14.4 Wilcoxon signed rank test

14.4.1 Introduction

The non-parametric equivalent to the paired-samples t-test is the Wilcoxon signed-rank test. The sign and rank part of the test’s name comes from how the test statistic is calculated. We won’t deal too much with the mechanics of doing this, but it involves three main steps:

  1. Calculate the difference between condition 1 and condition 2
  2. Rank each difference based on its absolute value (i.e. disregard whether it is positive/negative)
  3. Add up each set of signed differences (i.e. add all the positive differences together, and add all the negative ones together). The test statistic is the minimum of the two.

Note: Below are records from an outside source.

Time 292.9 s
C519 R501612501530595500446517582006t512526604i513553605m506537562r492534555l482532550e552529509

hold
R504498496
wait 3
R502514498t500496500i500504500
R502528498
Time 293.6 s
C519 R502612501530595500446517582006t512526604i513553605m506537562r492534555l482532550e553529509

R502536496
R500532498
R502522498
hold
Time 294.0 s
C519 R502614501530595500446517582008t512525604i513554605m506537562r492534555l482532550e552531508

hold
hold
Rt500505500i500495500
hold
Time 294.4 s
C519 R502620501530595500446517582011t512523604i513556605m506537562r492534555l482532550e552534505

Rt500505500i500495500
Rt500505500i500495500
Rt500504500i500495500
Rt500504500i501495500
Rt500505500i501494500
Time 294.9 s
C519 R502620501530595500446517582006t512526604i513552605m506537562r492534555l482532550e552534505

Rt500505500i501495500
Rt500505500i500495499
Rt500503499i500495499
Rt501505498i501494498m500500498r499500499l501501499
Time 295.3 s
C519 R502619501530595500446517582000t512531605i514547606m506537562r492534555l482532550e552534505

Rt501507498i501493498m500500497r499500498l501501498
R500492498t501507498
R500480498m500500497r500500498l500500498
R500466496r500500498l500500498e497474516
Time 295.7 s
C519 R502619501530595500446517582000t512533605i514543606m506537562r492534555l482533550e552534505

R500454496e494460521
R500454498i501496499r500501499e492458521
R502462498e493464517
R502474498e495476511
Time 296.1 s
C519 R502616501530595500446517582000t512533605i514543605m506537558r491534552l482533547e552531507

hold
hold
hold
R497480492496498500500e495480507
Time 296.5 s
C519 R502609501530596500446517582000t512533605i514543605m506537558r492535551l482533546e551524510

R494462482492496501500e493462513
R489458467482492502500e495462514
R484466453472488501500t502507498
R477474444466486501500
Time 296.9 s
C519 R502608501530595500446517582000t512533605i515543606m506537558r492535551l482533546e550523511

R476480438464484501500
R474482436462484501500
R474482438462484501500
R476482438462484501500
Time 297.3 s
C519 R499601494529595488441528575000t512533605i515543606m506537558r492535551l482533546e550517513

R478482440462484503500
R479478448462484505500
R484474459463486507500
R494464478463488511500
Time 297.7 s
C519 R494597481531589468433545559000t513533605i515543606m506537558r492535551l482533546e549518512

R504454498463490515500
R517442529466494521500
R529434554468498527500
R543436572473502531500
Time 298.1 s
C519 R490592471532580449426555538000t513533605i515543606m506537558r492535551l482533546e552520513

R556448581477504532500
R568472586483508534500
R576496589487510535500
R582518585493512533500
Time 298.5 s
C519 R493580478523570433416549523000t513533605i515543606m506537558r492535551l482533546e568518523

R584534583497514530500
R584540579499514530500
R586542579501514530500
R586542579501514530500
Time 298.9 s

In essence, the maths is exactly the same as a regular paired-samples t-test (i.e. it is a one-sample test on the differences between groups), but just using ranks this time rather than means. The Wilcoxon signed-rank test can be used to test whether the medians differ between the two conditions (i.e. it’s appropriate to hypothesise this here). Like the other non-parametric tests, it is a test that is free from assumptions about distributions.

14.4.2 Example

In the wages dataset, there are wages between 1980 and 1987. Did the median wage change between these two years? Here are our descriptives:

wages_wide <- wages %>%
  select(nr, year, wage) %>%
  pivot_wider(
    id_cols = nr,
    names_from = year,
    values_from = wage,
    names_prefix = "wage_"
  )

Recall that in a paired-samples t-test, the normality assumption refers to whether the differences between the two conditions are normally distributed. We can test this in the usual two ways: 1) with a normality significance test, and 2) by assessing a Q-Q plot. Here is the former, to show what a non-normal dataset might look like:

shapiro.test(wages_wide$wage_1980 - wages_wide$wage_1987)
## 
##  Shapiro-Wilk normality test
## 
## data:  wages_wide$wage_1980 - wages_wide$wage_1987
## W = 0.88454, p-value < 2.2e-16

As we can see, the test is significant (Shapiro-Wilks’ W = .885, p < .001) - naturally, a tell-tale sign that this data aren’t normally distributed. This would be a good example to use Wilcoxon signed-rank tests over a regular paired t-test.

14.4.3 Output

The setup for a signed-rank test in R again uses the same syntax as the regular t.test() function for a paired test - meaning that we can either give it the two separate columns with paired = TRUE, or use Pairs(a, b) ~ 1 notation. For simplicity we’ll just do the former:

wilcox.test(wages_wide$wage_1980, wages_wide$wage_1987, paired = TRUE)
## 
##  Wilcoxon signed rank test with continuity correction
## 
## data:  wages_wide$wage_1980 and wages_wide$wage_1987
## V = 15096, p-value < 2.2e-16
## alternative hypothesis: true location shift is not equal to 0

As mentioned on the previous page, we can also use our rank_biserial() function the same way to calculate an effect size for this paired test:

rank_biserial(wages_wide$wage_1980, wages_wide$wage_1987, paired = TRUE)

Here is our output. Our test is clearly significant, so we can reject the null and say that wages in 1987 were higher than wages in 1980 (W = 15096, p < .001). Our effect size is also large this time (and negative, indicating that wages were higher in 1987 than 1980).